REPUBLIKA.CO.ID, JAKARTA -- Bencana alam dapat dipandang sebagai pengingat bagi orang-orang yang beriman agar meningkatkan ketakwaan, khususnya selagi usia masih dikandung badan. Hal itu juga dapat dipahami dalam konteks gempa bumi, bencana yang sukar diprediksi kedatangannya.
Ibn Qayyim al-Jawziyyah dalam kitabnya, al-Jawab al-Kafy, berkomentar, “Di kalangan Salaf, jika terjadi gempa bumi, mereka berkata, ‘Sesungguhnya Tuhan sedang menegur kalian.’”
Gempa bumi pernah menggoyang wilayah kaum Muslimin generasi tabiin. Misalnya, ketika umat setempat sedang dipimpin Umar bin Abdul Aziz dari Dinasti Umayyah.
Dia mengambil kebijakan yang sejalan dengan apa yang telah dilakukan kakek buyutnya, Khalifah Umar bin Khaththab. Diserukannya kepada penduduk agar sama-sama bermunajat kepada Allah SWT dan memohon ampunan-Nya, baik ketika maupun sesudah gempa terjadi.
Selanjutnya, pemimpin yang terkenal akan sifat zuhudnya itu mengirimkan surat kepada seluruh wali negeri. Isinya mengingatkan para bawahannya itu.

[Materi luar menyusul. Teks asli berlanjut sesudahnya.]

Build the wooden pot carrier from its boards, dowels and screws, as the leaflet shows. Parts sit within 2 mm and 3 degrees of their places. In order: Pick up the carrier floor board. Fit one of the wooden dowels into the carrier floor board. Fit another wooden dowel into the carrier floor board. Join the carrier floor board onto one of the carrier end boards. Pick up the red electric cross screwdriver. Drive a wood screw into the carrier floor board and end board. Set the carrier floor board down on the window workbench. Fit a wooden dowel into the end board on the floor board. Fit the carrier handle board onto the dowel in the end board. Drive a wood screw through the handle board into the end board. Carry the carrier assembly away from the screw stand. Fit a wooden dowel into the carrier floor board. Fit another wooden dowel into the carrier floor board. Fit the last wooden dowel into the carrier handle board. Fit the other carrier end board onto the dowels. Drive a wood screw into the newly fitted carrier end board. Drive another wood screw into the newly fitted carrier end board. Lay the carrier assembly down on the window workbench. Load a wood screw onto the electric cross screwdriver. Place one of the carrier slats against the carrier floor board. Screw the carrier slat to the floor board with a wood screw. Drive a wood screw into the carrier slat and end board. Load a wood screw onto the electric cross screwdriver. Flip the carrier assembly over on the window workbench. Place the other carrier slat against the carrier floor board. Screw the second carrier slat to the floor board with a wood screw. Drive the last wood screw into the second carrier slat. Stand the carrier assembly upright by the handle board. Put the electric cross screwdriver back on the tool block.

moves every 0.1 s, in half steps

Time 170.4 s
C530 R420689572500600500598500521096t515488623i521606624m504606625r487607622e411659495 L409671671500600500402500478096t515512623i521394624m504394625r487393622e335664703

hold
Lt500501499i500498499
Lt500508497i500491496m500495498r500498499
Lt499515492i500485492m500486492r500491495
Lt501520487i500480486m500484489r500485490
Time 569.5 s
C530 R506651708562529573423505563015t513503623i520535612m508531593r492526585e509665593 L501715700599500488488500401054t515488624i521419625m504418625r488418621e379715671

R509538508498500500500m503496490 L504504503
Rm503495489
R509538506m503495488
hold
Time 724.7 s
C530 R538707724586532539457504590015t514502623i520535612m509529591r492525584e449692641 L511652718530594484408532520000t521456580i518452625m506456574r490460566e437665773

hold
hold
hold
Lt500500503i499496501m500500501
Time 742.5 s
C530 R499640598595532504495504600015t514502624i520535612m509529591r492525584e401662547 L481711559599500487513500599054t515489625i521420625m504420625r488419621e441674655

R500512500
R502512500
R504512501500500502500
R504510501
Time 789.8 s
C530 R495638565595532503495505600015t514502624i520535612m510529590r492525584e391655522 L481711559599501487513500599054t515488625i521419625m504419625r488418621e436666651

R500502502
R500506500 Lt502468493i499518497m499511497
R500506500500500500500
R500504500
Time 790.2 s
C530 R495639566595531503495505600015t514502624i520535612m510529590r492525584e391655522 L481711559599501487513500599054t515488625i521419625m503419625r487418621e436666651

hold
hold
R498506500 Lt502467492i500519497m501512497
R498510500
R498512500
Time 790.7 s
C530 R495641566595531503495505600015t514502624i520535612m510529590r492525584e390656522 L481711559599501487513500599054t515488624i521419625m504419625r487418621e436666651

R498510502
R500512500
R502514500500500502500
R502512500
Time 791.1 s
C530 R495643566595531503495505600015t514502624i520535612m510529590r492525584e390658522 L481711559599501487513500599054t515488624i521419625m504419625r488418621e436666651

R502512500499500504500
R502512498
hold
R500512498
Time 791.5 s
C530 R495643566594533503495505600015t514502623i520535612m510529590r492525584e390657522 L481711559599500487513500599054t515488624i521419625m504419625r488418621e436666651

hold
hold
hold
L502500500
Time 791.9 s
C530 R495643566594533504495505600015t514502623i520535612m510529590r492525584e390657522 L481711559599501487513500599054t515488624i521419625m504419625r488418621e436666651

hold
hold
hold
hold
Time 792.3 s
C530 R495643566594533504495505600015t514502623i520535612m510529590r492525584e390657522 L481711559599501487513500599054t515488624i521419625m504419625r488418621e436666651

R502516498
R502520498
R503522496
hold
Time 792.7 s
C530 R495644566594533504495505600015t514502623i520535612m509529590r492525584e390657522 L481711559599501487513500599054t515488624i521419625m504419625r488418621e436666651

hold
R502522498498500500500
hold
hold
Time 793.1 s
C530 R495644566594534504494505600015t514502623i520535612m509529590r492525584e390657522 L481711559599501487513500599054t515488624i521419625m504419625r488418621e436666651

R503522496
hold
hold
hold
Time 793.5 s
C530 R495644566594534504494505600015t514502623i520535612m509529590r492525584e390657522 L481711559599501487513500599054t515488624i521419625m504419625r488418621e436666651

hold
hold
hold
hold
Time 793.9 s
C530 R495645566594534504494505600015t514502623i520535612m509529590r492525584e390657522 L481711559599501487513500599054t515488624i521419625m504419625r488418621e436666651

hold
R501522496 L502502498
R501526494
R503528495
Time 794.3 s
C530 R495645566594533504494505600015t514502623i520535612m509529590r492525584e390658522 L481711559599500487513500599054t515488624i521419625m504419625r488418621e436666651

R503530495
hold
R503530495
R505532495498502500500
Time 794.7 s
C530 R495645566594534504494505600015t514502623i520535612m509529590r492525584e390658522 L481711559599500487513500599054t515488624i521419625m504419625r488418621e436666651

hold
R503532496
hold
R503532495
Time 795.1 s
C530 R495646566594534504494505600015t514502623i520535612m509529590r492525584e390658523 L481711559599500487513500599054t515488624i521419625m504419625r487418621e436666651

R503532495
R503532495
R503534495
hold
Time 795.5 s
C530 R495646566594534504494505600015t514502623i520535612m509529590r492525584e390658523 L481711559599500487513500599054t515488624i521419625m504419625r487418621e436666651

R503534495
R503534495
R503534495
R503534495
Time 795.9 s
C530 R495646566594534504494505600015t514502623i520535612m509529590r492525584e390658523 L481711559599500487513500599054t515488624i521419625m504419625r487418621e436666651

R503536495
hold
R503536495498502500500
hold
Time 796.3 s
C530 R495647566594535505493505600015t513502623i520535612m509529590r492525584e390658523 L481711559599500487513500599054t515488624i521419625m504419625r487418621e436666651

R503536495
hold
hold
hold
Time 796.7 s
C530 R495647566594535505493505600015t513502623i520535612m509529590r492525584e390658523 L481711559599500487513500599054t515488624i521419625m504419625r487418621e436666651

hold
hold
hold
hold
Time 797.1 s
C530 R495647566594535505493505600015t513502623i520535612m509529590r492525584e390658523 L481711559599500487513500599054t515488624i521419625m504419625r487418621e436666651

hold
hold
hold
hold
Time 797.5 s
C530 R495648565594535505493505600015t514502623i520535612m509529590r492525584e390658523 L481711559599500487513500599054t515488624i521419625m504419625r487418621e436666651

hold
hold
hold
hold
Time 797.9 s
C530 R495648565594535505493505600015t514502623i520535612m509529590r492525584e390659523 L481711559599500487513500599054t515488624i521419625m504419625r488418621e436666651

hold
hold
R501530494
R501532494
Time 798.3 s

“Amma ba'du, sesungguhnya gempa ini merupakan teguran dari Allah kepada seluruh hamba-Nya. Saya telah memerintahkan kepada seluruh negeri untuk keluar pada hari tertentu, maka barangsiapa yang memiliki harta hendaklah bersedekah dengannya.”
Ensiklopedia Medieval Islamic Civilization menyebutkan, komunitas Muslim sudah sejak awal memiliki kewaspadaan terhadap bencana alam. Beberapa wilayah Muslim juga pernah dilanda gempa bumi skala besar.
Dampaknya cenderung memperlemah struktur sosial dan politik umat Islam. Sebagai contoh, Suriah yang dilanda gempa sepanjang akhir abad ke-11—yakni tahun 1050, 1063, 1068, 1069, 1086, dan 1091.
Penduduk setempat banyak yang menjadi korban tewas. Berbagai bangunan dan rumah-rumah warga yang hancur atau bahkan rata dengan tanah. Aktivitas ekonomi dan keamanan mengalami kekacauan dalam rentang waktu yang cukup lama.
Imbasnya, pada awal abad ke-12, pasukan Salib dari Eropa dapat relatif mudah menjebol pertahanan Suriah dan menaklukkan negeri Muslim itu.
Para sarjana Muslim pada abad pertengahan memandang fenomena gempa bumi secara berlainan. Beberapa menyebut secara sekilas saja musibah tersebut, tanpa menyelidikinya lebih jauh.
Namun, tidak sedikit pula yang menggambarkan kejadian gempa begitu detail. Khususnya dalam rangka mengenang sanak famili atau komunitasnya pasca-bencana.
Misalnya, Usama ibn Munqidh, seorang penyair dari abad ke-12 yang menggubah sajak panjang setelah dia kehilangan banyak sanak familinya dalam gempa yang mengguncang Suriah.